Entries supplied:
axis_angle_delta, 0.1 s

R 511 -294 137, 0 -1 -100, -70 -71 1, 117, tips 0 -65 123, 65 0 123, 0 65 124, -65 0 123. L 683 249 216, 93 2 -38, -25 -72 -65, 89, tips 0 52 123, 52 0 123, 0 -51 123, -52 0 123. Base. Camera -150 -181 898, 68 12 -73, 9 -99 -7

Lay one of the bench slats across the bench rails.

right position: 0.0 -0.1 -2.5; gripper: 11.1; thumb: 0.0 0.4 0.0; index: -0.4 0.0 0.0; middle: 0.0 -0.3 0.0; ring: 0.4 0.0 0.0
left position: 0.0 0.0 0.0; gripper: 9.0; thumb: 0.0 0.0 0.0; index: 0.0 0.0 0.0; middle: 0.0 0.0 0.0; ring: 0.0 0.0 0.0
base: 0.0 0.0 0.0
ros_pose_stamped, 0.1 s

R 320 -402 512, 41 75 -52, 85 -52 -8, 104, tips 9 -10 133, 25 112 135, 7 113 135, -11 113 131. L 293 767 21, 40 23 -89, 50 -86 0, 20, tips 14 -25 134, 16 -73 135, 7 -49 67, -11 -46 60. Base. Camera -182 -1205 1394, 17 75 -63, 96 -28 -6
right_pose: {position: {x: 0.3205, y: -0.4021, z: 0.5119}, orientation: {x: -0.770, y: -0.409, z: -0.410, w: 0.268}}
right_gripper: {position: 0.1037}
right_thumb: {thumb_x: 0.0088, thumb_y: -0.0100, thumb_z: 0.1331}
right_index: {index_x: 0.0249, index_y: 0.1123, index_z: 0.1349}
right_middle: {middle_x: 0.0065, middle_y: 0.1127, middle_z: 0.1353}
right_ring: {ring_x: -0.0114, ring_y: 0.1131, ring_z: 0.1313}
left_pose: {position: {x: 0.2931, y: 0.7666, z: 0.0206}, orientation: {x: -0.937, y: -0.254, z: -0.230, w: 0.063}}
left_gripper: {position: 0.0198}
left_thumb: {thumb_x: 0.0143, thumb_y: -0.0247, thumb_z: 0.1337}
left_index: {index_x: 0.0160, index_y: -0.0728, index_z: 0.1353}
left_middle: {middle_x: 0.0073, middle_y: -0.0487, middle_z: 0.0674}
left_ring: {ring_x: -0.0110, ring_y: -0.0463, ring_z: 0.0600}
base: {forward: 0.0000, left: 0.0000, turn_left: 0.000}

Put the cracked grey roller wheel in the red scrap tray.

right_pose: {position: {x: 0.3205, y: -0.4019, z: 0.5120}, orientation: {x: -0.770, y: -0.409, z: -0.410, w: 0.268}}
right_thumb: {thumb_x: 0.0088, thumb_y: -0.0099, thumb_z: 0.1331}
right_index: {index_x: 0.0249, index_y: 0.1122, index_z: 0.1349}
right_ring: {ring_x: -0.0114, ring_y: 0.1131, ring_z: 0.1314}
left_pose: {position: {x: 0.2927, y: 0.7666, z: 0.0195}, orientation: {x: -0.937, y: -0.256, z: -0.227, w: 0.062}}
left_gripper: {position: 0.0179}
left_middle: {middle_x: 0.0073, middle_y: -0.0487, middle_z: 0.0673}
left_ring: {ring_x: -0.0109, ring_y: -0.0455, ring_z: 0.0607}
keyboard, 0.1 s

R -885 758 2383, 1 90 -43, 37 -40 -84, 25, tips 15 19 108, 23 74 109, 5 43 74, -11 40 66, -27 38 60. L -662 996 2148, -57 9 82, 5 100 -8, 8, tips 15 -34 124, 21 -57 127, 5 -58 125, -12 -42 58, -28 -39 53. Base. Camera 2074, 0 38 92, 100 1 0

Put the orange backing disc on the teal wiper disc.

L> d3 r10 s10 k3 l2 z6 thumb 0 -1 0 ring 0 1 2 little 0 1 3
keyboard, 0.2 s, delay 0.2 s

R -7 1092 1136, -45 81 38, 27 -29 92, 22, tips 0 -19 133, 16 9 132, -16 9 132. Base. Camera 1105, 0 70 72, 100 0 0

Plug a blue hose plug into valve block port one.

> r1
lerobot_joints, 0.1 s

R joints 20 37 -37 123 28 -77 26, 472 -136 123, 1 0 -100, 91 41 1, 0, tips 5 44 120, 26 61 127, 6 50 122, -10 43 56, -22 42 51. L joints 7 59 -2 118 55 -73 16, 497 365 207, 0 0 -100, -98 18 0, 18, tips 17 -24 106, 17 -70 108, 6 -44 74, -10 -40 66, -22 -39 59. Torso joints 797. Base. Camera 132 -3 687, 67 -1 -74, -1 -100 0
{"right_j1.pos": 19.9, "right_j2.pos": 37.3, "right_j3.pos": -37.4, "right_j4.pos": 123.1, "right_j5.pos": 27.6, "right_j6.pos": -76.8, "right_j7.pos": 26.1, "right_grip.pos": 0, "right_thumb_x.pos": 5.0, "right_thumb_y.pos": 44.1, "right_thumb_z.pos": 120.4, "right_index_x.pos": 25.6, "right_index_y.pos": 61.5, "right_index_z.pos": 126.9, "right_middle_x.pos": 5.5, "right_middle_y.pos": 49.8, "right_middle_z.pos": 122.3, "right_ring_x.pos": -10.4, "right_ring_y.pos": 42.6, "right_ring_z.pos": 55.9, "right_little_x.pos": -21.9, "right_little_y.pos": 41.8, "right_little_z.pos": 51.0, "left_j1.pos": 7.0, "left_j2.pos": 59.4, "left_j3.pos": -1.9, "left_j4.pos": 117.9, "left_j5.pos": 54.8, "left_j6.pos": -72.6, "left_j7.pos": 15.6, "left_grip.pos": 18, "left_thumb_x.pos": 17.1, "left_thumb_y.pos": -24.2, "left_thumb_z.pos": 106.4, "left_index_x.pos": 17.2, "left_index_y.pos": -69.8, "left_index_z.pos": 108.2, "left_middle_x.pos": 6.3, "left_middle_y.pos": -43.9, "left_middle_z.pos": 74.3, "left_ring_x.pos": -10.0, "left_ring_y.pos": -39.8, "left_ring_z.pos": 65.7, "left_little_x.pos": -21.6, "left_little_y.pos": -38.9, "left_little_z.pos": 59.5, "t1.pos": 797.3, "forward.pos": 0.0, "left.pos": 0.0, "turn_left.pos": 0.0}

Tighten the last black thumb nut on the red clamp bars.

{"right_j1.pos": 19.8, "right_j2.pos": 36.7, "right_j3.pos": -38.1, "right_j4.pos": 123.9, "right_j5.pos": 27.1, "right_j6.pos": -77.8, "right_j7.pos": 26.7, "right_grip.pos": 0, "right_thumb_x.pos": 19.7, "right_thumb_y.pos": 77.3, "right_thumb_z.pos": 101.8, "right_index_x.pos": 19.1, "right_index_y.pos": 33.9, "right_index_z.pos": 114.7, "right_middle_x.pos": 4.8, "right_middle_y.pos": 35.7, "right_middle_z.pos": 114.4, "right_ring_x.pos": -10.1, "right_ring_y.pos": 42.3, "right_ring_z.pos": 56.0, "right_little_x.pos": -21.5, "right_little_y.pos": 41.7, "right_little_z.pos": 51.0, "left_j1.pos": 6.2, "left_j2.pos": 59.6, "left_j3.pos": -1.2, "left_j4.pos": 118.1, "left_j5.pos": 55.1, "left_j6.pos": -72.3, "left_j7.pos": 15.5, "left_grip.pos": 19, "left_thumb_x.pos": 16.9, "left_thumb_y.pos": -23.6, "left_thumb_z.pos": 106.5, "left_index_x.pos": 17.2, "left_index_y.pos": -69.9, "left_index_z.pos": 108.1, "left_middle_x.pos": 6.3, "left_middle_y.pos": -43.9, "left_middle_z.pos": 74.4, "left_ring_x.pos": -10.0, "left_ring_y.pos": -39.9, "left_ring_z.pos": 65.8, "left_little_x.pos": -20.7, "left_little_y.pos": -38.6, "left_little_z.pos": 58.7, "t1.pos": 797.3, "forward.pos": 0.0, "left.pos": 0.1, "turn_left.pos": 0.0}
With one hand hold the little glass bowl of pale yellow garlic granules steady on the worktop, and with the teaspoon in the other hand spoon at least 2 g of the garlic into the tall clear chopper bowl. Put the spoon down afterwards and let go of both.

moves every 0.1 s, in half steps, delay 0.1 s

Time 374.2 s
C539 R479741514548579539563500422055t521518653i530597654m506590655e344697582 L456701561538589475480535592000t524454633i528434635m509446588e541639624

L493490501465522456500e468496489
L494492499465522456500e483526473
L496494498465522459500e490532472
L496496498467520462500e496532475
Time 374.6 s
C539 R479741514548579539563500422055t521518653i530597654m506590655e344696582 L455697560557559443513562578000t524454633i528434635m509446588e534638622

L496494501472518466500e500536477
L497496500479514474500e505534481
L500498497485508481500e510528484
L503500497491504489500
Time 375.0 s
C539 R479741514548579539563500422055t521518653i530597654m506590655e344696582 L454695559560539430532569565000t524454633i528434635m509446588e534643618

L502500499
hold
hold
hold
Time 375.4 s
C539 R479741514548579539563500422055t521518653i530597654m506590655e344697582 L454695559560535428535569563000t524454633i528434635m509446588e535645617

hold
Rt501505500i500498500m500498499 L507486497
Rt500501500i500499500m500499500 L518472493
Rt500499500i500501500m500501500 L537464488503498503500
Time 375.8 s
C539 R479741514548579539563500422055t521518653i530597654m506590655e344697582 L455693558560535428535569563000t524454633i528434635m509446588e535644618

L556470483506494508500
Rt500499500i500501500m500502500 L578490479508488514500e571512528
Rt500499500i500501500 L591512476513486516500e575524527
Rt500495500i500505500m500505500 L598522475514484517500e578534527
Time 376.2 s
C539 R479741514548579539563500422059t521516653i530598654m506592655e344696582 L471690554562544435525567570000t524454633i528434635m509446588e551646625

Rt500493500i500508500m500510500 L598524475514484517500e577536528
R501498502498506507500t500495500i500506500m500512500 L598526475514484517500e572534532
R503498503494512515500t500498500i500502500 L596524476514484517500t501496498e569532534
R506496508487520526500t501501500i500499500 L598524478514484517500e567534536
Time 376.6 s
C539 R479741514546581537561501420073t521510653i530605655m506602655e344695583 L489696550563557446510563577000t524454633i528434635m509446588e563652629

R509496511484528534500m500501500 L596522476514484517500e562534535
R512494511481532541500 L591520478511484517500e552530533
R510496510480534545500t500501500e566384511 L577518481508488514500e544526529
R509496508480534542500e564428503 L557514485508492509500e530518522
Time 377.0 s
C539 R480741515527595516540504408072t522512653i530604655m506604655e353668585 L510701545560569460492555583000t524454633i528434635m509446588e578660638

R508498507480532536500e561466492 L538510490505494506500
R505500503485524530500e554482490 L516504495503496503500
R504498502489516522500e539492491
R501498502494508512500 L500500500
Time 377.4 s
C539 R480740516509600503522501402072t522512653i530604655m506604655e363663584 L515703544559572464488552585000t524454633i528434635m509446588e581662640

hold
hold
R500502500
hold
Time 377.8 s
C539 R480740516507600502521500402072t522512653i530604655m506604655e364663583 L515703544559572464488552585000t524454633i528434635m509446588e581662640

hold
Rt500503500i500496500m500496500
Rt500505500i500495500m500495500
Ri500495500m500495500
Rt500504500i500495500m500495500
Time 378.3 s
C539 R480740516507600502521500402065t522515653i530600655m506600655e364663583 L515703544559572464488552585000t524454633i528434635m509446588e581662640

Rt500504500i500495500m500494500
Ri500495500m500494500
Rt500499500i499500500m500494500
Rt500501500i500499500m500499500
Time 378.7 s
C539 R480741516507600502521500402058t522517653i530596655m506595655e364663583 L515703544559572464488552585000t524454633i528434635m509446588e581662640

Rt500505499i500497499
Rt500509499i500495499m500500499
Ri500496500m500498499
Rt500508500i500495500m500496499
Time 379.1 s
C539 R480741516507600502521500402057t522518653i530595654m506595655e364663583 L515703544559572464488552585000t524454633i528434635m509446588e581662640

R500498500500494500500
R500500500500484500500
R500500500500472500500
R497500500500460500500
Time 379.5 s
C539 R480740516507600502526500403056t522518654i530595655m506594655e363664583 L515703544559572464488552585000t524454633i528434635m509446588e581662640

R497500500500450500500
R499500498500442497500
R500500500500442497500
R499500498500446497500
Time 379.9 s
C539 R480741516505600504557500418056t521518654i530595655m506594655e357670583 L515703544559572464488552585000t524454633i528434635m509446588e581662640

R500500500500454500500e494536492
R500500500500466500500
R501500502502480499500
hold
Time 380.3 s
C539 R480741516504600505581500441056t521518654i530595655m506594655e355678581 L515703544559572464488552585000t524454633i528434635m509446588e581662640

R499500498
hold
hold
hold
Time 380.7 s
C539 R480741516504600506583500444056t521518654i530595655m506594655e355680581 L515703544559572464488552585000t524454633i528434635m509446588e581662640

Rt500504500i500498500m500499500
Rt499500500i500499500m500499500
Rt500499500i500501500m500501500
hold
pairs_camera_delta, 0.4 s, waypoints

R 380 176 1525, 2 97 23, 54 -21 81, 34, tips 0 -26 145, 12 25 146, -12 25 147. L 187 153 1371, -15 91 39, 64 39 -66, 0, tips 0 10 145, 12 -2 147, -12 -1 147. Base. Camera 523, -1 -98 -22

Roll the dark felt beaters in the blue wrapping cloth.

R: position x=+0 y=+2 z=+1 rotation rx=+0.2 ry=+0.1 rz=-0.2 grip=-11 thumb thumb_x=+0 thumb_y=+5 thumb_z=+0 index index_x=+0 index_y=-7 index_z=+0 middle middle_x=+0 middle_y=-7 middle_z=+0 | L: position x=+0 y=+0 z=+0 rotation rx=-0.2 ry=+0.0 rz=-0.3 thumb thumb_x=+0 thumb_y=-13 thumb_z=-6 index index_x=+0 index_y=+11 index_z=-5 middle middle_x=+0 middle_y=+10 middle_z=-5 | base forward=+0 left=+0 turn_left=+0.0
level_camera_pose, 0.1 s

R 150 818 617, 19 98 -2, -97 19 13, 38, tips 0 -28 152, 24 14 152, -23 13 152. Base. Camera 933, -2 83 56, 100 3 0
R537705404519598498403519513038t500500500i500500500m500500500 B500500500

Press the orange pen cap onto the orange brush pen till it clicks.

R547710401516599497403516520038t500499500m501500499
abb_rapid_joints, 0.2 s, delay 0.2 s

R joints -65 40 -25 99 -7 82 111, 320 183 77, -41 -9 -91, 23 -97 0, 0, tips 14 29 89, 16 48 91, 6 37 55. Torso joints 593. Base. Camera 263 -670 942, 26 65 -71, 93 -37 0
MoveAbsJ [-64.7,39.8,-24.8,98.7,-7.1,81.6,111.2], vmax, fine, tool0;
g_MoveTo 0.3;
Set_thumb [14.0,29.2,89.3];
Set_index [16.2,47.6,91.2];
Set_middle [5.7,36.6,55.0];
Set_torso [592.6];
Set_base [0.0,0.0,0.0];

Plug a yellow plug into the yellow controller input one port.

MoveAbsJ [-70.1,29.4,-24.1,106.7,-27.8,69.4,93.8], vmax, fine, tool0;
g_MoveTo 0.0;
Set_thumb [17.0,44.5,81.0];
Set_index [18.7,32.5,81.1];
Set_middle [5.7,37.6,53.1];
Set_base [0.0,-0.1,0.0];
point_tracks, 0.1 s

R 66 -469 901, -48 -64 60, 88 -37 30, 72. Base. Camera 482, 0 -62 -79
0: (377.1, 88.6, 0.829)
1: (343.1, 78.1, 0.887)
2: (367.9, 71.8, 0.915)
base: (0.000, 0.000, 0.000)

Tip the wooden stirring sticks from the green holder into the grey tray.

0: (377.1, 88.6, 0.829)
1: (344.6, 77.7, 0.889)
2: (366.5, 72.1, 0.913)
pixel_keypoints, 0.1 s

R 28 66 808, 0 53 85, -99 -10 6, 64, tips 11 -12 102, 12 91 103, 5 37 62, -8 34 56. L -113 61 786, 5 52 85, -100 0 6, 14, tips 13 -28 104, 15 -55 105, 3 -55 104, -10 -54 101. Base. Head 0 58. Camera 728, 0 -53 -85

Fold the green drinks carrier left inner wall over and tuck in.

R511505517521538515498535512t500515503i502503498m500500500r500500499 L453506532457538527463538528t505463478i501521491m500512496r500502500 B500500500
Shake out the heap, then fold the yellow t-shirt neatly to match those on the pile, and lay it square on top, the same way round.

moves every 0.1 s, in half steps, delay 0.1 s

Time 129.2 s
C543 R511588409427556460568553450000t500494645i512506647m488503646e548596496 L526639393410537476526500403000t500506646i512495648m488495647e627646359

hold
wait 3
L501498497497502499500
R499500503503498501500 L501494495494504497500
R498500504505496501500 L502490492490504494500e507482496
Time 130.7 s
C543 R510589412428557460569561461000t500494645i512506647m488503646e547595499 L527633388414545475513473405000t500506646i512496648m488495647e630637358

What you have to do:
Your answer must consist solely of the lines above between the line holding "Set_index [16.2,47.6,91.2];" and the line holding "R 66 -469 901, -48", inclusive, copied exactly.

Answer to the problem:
Set_index [16.2,47.6,91.2];
Set_middle [5.7,36.6,55.0];
Set_torso [592.6];
Set_base [0.0,0.0,0.0];

Plug a yellow plug into the yellow controller input one port.

MoveAbsJ [-70.1,29.4,-24.1,106.7,-27.8,69.4,93.8], vmax, fine, tool0;
g_MoveTo 0.0;
Set_thumb [17.0,44.5,81.0];
Set_index [18.7,32.5,81.1];
Set_middle [5.7,37.6,53.1];
Set_base [0.0,-0.1,0.0];
point_tracks, 0.1 s

R 66 -469 901, -48 -64 60, 88 -37 30, 72. Base. Camera 482, 0 -62 -79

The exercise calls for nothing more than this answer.